Over in N.J. as long as his company is collecting the “stimulus” checks from customers staying at his Subacute and Rehabilitation Centers I and II via direct deposits, Chaim Sheinbaum thinks this is quite good for his business:

https://www.msn.com/en-us/news/us/after-anonymous-tip-17-bodies-are-found-at-nursing-home-hit-by-virus/ar-BB12GNxV?li=BBnb7Kz&ocid=mailsignout

Revenues are piling up there (along with the corpses.)

Cow Doctor
Cow Doctor
April 16, 2020 11:30 am

And the DNC is including a mail in ballot.

Anonymous
Anonymous
April 16, 2020 11:45 am

This is how to stimulate the economy . It won’t be pumped back into a the stock market or paid out in corporate bonuses. To bad Bojo didn’t get keep it. A loss for a local community, no doubt.

“A volunteer firefighter in New Chicago, Indiana was awaiting a $1700 stimulus payment but upon withdrawing a mere $200 from his dwindling available balance at an ATM last Friday was shocked to find his remaining balance $8.2 million.”

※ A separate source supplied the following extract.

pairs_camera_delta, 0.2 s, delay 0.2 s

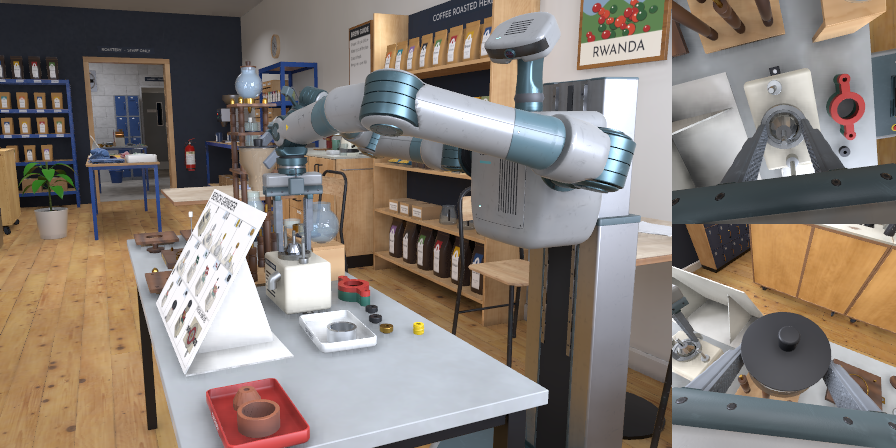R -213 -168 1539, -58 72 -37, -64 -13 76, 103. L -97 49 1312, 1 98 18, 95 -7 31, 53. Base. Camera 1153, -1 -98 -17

https://www.zerohedge.com/economics/indiana-man-waiting-1700-stimulus-finds-82-million-bank-account-instead

comment image

Hardscrabble Farmer
Hardscrabble Farmer
April 16, 2020 11:57 am

Just so I understand this properly, 80 million people are going to get their checks this week, but it will take until September to get the rest of the money to the remainder?

Anyone have any idea how that makes sense?

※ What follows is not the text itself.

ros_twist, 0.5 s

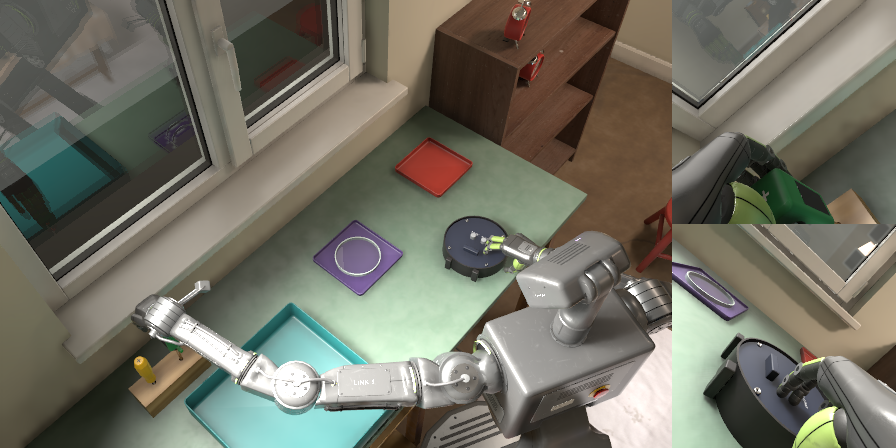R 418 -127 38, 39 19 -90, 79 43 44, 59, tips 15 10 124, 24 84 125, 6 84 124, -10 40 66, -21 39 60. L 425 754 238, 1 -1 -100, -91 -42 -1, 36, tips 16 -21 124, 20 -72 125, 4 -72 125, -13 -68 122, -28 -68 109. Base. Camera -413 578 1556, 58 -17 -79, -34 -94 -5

FWIW we filed out income tax return in January and still have not received our return.

gman
gman
  Hardscrabble Farmer
April 16, 2020 12:08 pm

“Anyone have any idea how that makes sense?”

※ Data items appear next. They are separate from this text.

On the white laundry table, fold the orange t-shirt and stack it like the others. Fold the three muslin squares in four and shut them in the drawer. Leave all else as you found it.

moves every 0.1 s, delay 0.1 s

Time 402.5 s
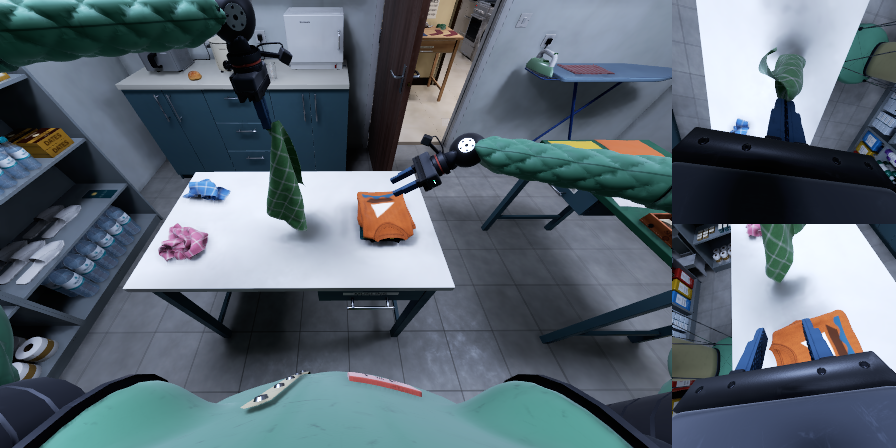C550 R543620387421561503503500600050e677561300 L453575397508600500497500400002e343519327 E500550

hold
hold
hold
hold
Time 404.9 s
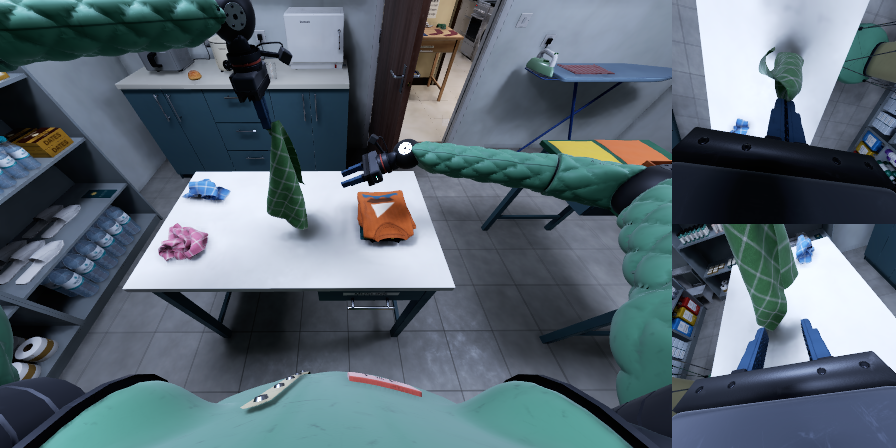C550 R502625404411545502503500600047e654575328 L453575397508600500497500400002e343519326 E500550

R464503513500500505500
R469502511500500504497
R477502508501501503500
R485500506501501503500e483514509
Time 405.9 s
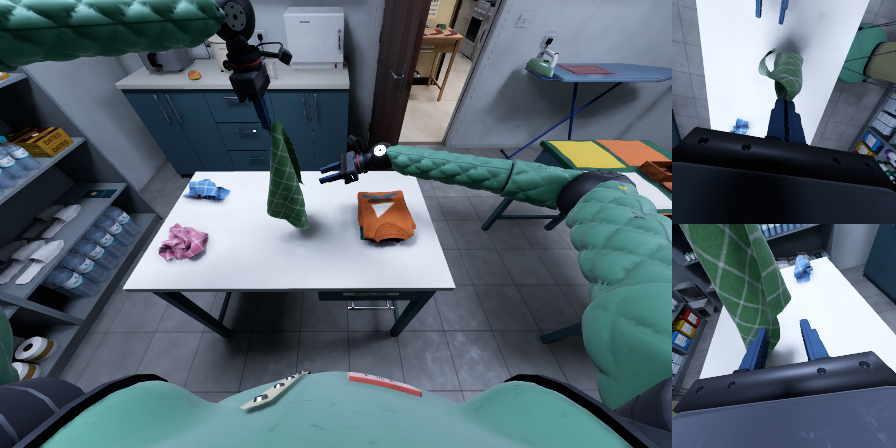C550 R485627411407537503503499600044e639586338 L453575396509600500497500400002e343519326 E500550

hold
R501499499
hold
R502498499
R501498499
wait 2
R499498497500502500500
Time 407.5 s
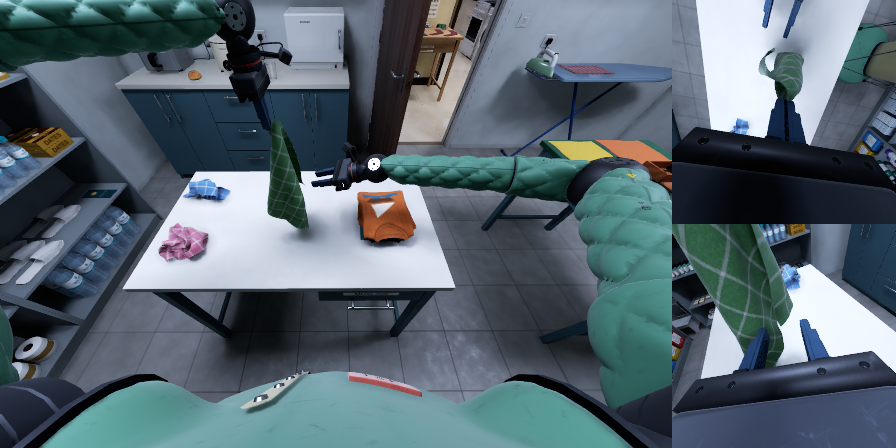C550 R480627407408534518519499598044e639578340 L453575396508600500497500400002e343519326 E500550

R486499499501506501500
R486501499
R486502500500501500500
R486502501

sure. the “.01” get the newly printed dollars first, and buy up everything at present prices. then the rest of us get to tread water in the now elevated price environment with the proto-ubi $1200 for which we will be grateful. wealth-transfer, AND corralling the herd.

makes perfect sense for the “.01”.

gman
gman
April 16, 2020 12:04 pm

heard of “dead man walking”? dead man spending.

Anonymous
Anonymous
April 16, 2020 12:38 pm

Recently dead could still have income now paid to their estate also following the last verified tax return this could still be sent to an active account as the deceased affairs are settled ! Probably not a huge number .
The big number of fraud in this area the illegals using bogus social-security numbers and the people allegedly still kicking at 110 years old . The family dealing with one or more deaths screw it the deceased was mostly fucked by our tax system their entire working life let it go

Gloriously Deplorable Paul
Gloriously Deplorable Paul
  Anonymous
April 16, 2020 1:14 pm

Fuggin Newsom in California is giving $500 each to illegals!

Trapped in Portlandia
Trapped in Portlandia
April 16, 2020 12:42 pm

Hell, dead people can vote in Chicago, why shouldn’t they get a stimulus check.

gman
gman
  Trapped in Portlandia
April 16, 2020 1:16 pm

“why shouldn’t they get a stimulus check”

because it’s not stimulus, it’s proto-ubi bait, and there’s no point in baiting a dead person.

BL
BL
  Administrator
April 16, 2020 12:57 pm

Why not Admin, they have been voting in elections for a hundred years, dead peoples need to be rewarded for thier service to the club.

EDIT: Sorry Trapped missed your post above, but I agree that we’re all in this together, dead or alive. (cough)

BL
BL
  BL
April 16, 2020 1:08 pm

Definition of a Death Wish;

Eating a bacon, egg and cheese on toast sammich cooked by a Cambodian National with NO GLOVES/ NO MASK on, which I did this morning (true). Bet I still get stimulus checks after the COVID gets me.

TC
TC
April 16, 2020 3:05 pm

A high school kid with no programming experience could whip up a python script in a couple hours to filter out database entries of the deceased. There’s no way incompetence explains this.